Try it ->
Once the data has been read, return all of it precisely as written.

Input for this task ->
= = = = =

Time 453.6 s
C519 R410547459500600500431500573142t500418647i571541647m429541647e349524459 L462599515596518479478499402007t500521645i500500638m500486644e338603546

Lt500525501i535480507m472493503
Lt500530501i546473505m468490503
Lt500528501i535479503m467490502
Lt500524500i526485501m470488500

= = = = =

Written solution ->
Time 453.6 s
C519 R410547459500600500431500573142t500418647i571541647m429541647e349524459 L462599515596518479478499402007t500521645i500500638m500486644e338603546

Lt500525501i535480507m472493503
Lt500530501i546473505m468490503
Lt500528501i535479503m467490502
Lt500524500i526485501m470488500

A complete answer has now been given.